Face aux défis soulevés par l’essor des plateformes dans des secteurs traditionnels, le législateur français a initié, depuis 2015, un travail d’adaptation du cadre juridique, avec l’adoption de quatre lois*. Ces dernières introduisent des obligations pour ces nouveaux acteurs de l’économie que sont les plateformes, notamment dans les domaines du droit de la consommation, du régime fiscal et social des entreprises ou du droit du travail.

La 3ème édition du cycle de débats Pouvoirs numériques avait pour but de mettre en exergue les spécificités des plateformes et d’identifier les principes d’une régulation amenée à prendre en considération leur diversité et leurs spécificités.

Selon Henri Isaac, Président du think tank Renaissance numérique et auteur d’un rapport intitulé « Plateformes et dynamique concurrentielle », les décideurs politiques devraient appréhender l’entière diversité des modèles économiques en amont de l’adoption de tout cadre législatif ou réglementaire. En effet, la notion de plateforme ne correspond pas aujourd’hui à une réalité homogène. Au contraire, en tant que marchés à deux faces, les plateformes génèrent des effets de réseaux distincts ainsi que des écosystèmes bénéficiant de ces mêmes effets de réseaux qui mobilisent de nombreux acteurs de nature différente.

Benoit Tabaka, Senior Policy Manager de Google EMEA, a lui souligné que, en fonction du modèle économique d’une plateforme, ces dernières peuvent permettre à de nouveaux acteurs de s’y intégrer, d’offrir aux consommateurs la possibilité d’accéder à une offre diversifiée de services et, en conséquence, de créer de la richesse.

Pierre-Jean Benghozi, Membre du collège de l’ARCEP, a quant à lui souligné le fait que l’économie numérique imposait un rythme d’innovation rapide. Ce rythme accéléré n’épargne aucun secteur, raison pour laquelle les acteurs traditionnels doivent, à l’instar des plateformes, diversifier leurs services. Cet état des lieux soulève des interrogations relatives aux règles devant encadrer ces mutations. Selon Pierre-Jean Benghozi, le choix d’une réglementation ex-ante donnerait, par exemple, aux régulateurs la possibilité d’anticiper d’éventuelles distorsion de concurrence sans pour autant faire intervenir le législateur.

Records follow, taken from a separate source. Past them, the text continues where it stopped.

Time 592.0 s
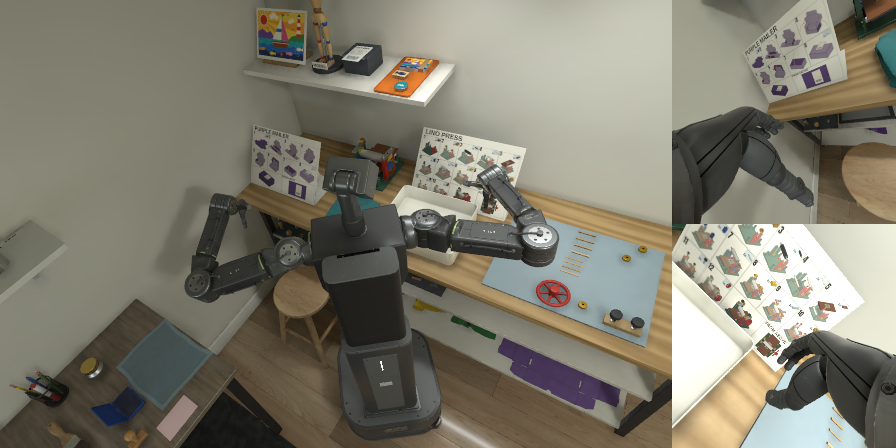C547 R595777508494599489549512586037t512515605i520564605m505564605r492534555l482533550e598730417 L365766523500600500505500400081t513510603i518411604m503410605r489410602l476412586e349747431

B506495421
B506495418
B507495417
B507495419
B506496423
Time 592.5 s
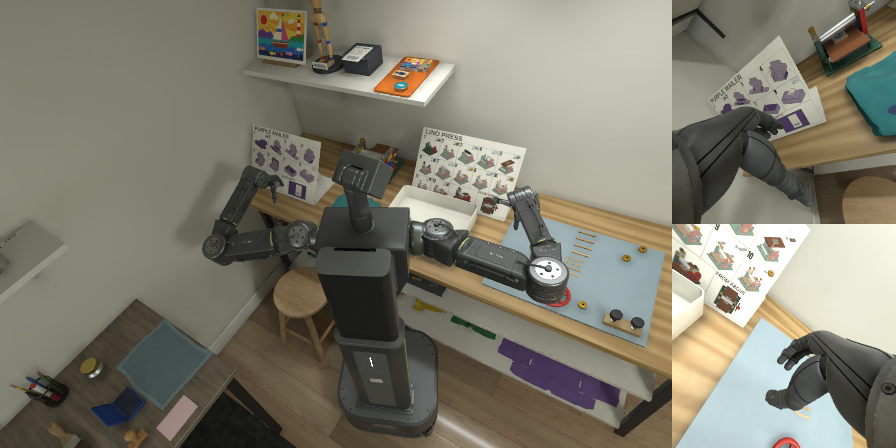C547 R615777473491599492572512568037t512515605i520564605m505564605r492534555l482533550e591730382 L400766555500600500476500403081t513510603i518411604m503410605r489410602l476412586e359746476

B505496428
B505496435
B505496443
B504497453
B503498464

Pour Marc Bourreau, Professeur d’économie à Télécom ParisTech, la volonté de réguler les plateformes est motivée par la pénétration de ces dernières dans les industries traditionnelles. Néanmoins, les gains dus au développement des nouveaux modèles économiques pourraient, à terme, être importants pour l’économie. Marc Bourreau soutient donc qu’il est important de veiller à ce que les nouveaux acteurs ne voient pas leurs activités freinées par l’existence de barrières à l’entrée du marché.

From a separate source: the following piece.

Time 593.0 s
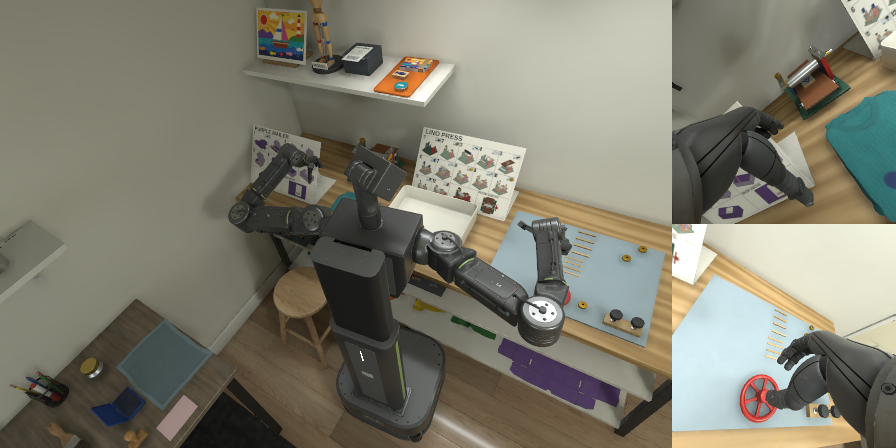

Présent dans la salle, le Député de Maine-et-Loire, Luc Belot, a exprimé sa satisfaction quant à l’insertion, dans le projet de loi pour une République numérique, d’une définition des plateformes, qui sera intégrée dans le Code de la consommation, et de nouvelles obligations les concernant.

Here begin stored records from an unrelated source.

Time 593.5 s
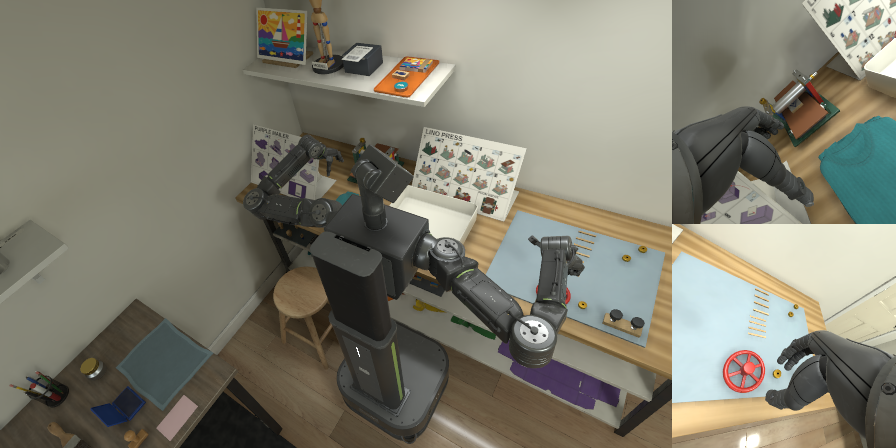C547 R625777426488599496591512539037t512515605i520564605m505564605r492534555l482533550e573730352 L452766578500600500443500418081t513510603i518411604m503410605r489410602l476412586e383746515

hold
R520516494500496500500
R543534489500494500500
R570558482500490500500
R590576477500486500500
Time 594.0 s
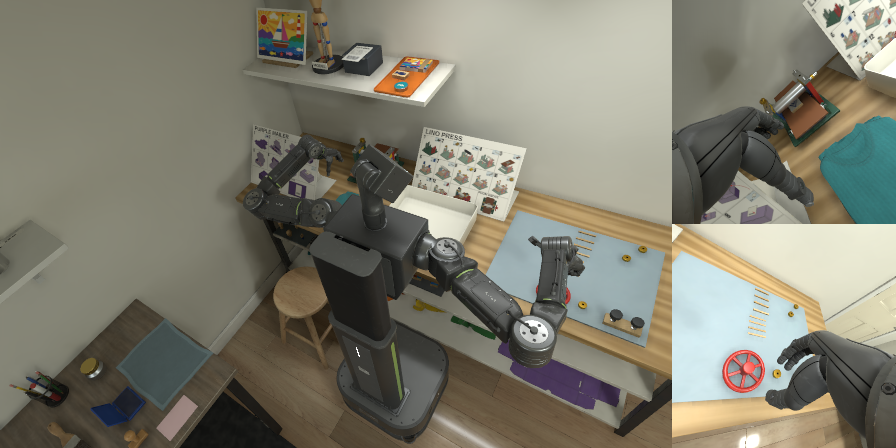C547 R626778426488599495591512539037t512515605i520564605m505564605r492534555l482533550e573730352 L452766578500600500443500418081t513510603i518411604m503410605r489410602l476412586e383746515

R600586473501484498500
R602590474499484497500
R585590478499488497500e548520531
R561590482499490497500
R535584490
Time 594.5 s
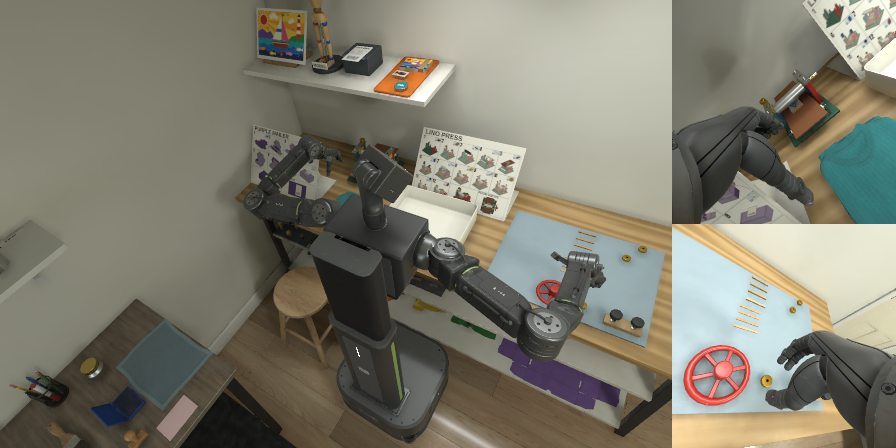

Si les points de vue sur l’impact des plateformes sur l’économie divergent, nos intervenants se sont accordés sur le besoin de maintenir une phase d’observation et d’expérimentation des nouveaux usages, notamment en utilisant davantage « la régulation par la donnée », afin de fixer ultérieurement des règles communes pour tous les acteurs.

 

*la Loi n°2015-990 du 6 août 2015 pour la croissance, l'activité et l'égalité des chances économiques (Loi Macron), Loi n° 2015-1785 du 29 décembre 2015 de finances pour 2016, Loi n° 2016-1088 du 8 août 2016 relative au travail, à la modernisation du dialogue social et à la sécurisation des parcours professionnels (Loi travail), et le projet de loi pour une République numérique (loi Lemaire)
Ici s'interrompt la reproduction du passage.